Craftivity Designs | September 2, 2014 | 2 Comments so far

Flanking each side of our dining room buffet are upholstered linen chairs.


I had a pillow on each one; but they felt too big for the depth of the chair. Pillows still aren't out of the question; but I'd have to find some small ones. In either case, I thought something draped over the chair back would make a nice impact, without taking any space from the seat.


I used the same product that I used for my No-Sew Window Shade. {**all Amazon links are affiliate links}


The fabric is an upholstery remnant I picked up at Hancock Fabrics. I always check their remnant bin - specifically for upholstery fabrics. Many times there is nothing of interest; but sometimes you can find steals on a beauty like this fabric.



Since I just shared the tutorial for using Heat-n-Bond on the shade recently {click here to see it}, I'll skip step-by-step details and just give you a few photos of the process and finished product.
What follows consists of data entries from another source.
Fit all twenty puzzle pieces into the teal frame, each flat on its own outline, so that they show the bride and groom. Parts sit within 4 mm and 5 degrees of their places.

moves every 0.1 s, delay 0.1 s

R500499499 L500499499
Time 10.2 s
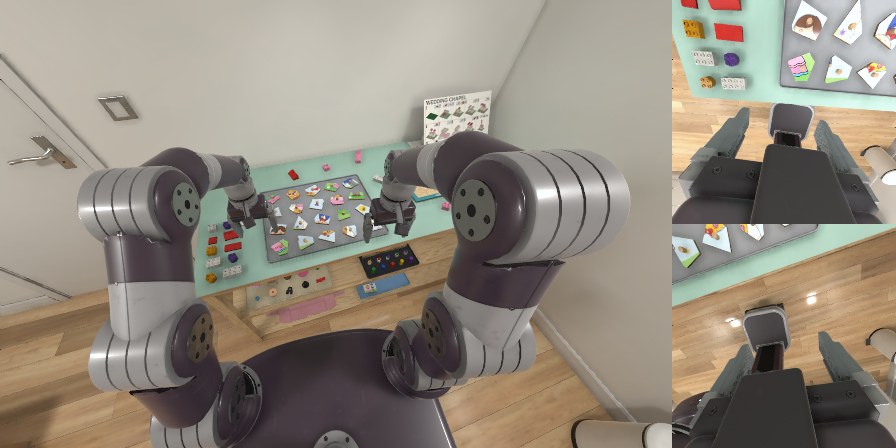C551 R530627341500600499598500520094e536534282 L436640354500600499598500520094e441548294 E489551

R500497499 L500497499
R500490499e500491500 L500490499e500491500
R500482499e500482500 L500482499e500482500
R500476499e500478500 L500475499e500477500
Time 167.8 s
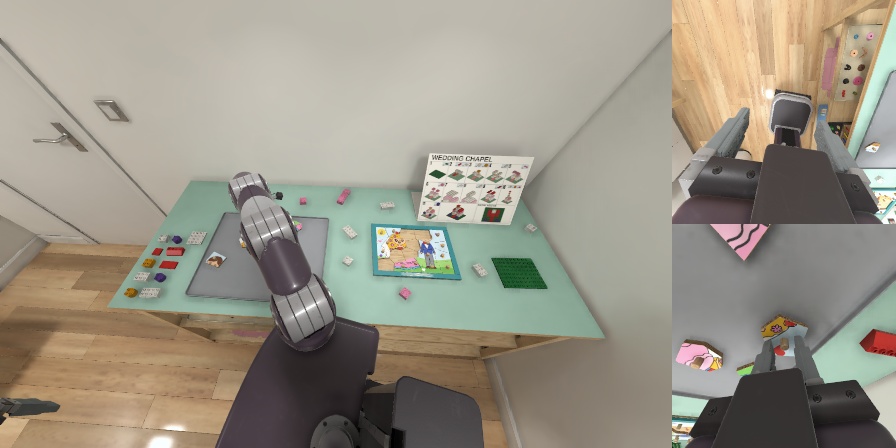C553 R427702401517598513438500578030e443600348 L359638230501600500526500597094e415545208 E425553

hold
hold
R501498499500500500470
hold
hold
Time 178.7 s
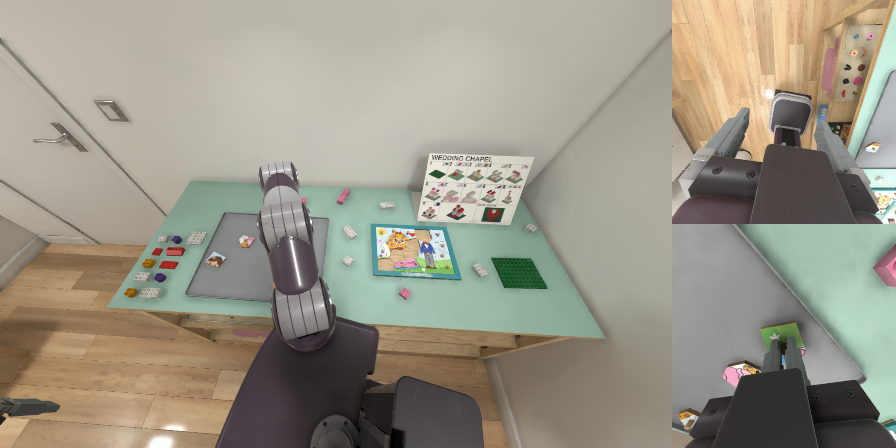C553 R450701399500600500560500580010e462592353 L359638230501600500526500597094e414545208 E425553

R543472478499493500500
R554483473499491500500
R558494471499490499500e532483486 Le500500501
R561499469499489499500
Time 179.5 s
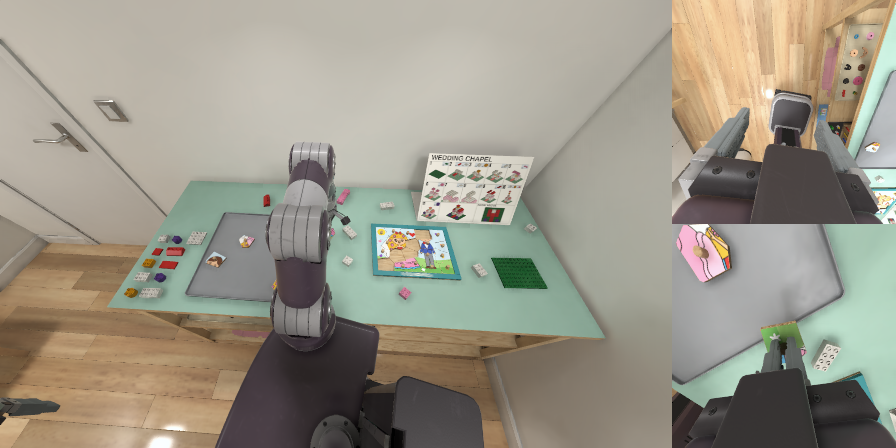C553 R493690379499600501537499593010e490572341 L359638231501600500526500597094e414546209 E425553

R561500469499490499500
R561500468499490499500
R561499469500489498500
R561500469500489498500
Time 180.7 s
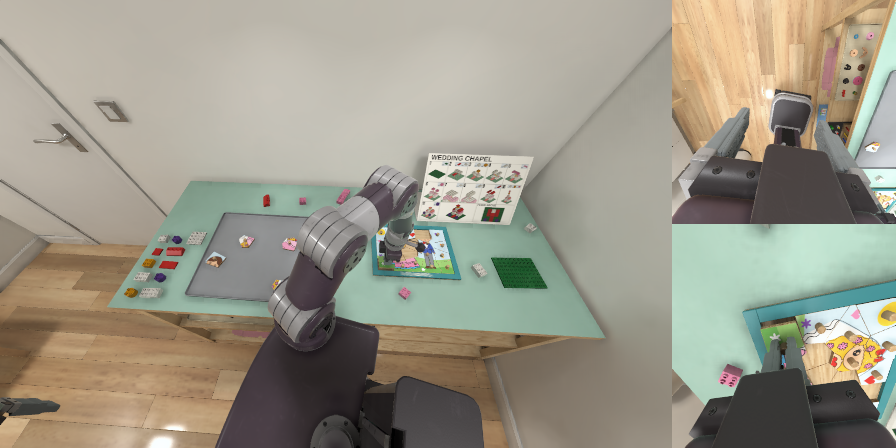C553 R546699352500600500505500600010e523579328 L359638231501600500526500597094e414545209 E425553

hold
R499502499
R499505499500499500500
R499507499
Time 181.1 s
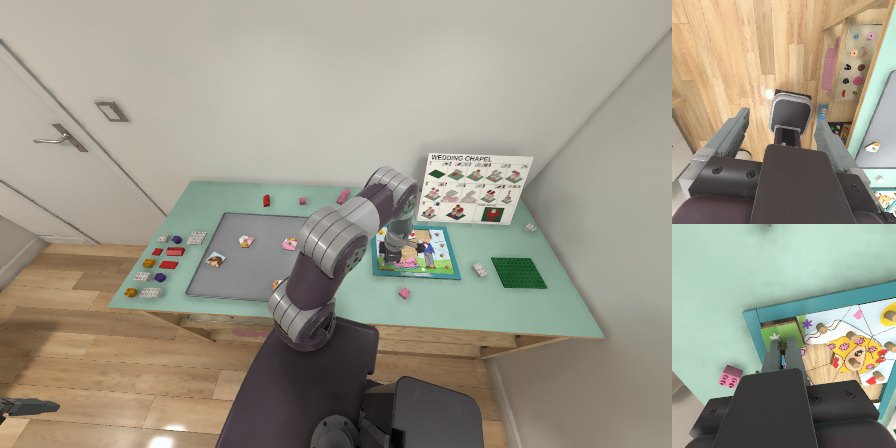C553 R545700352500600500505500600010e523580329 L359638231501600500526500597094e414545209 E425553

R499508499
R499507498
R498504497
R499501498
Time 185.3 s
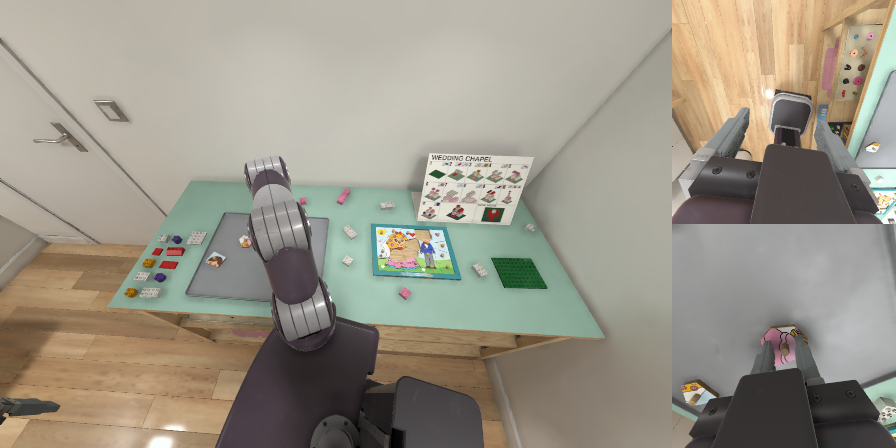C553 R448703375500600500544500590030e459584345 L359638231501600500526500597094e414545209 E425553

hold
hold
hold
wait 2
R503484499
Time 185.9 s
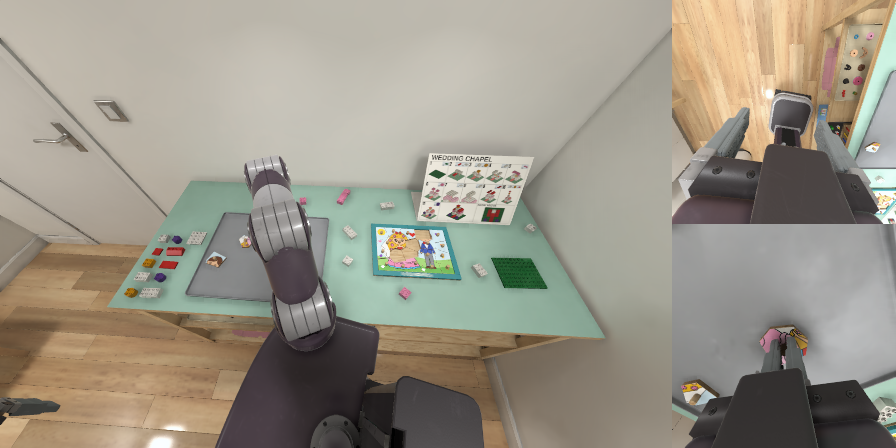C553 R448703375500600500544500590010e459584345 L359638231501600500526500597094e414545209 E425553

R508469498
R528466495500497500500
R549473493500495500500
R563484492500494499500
iron the tape // peel of the paper packing // fold over and iron // repeat for each side // enjoy!
If I find some little pillows to add eventually, that's great. If not, I'm really pleased with how this end of the dining room is coming together. The pillows would just be a bonus!


Now to do some more work on the other end... we're moving our dining cabinet in and have a fireplace to paint, so there is still plenty more to do!

Could you use a chair back cover? If you've got some pretty, but plain, chairs -- this is a simple solution! Have you ever used a no-sew hem tape before? What has your experience been?